Outgoing webhooks in Greenhouse Recruiting may have been delayed during this period.
WHO WAS AFFECTED?
Most customers who access Greenhouse Recruiting through https://app.greenhouse.io either encountered increased errors or were unable to access the application at all.
Customers who access Greenhouse Recruiting through https://app2.greenhouse.io were unaffected by this incident.
About 50% of customers who access Greenhouse Recruiting through a company subdomain (e.g. https://mycompany.greenhouse.io) either encountered increased errors or were unable to access the application at all.
Candidates applying through Greenhouse Job Boards or the Job Board API were unaffected. Greenhouse Onboarding and Harvest API read requests were also unaffected.
WHAT WAS THE CAUSE?
The incident was caused by a change we made to a table in our database. Databases have multiple ways of fetching the same result and use a query planner to pick the most efficient one.

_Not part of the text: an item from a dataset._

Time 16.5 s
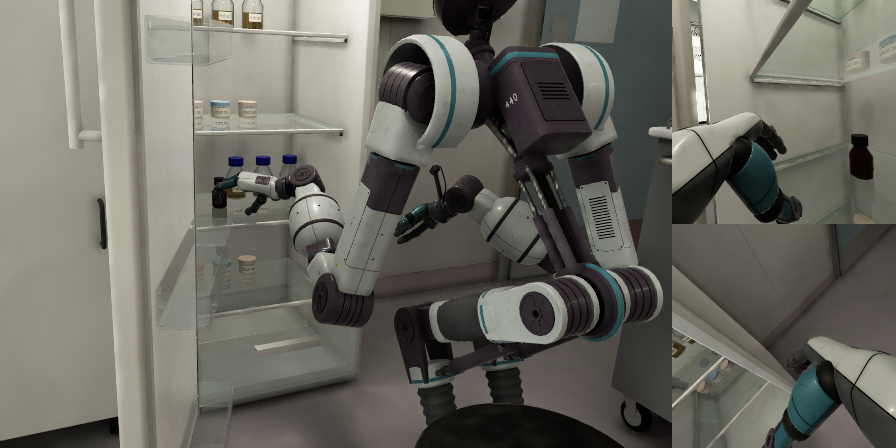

After making the change, the query planner began issuing inefficient query plans for any queries against the modified table. The modified table is frequently queried by our application, so the bad query plans resulted in query timeouts and increased database utilization.
After we isolated the root cause, we updated table statistics for that table and the query planner began returning more efficient queries. Soon after, site performance returned to normal.
WHAT ARE WE DOING TO PREVENT THIS FROM OCCURRING AGAIN?
We will be performing a review of our database change management process to ensure that similar incidents can't occur again in the future.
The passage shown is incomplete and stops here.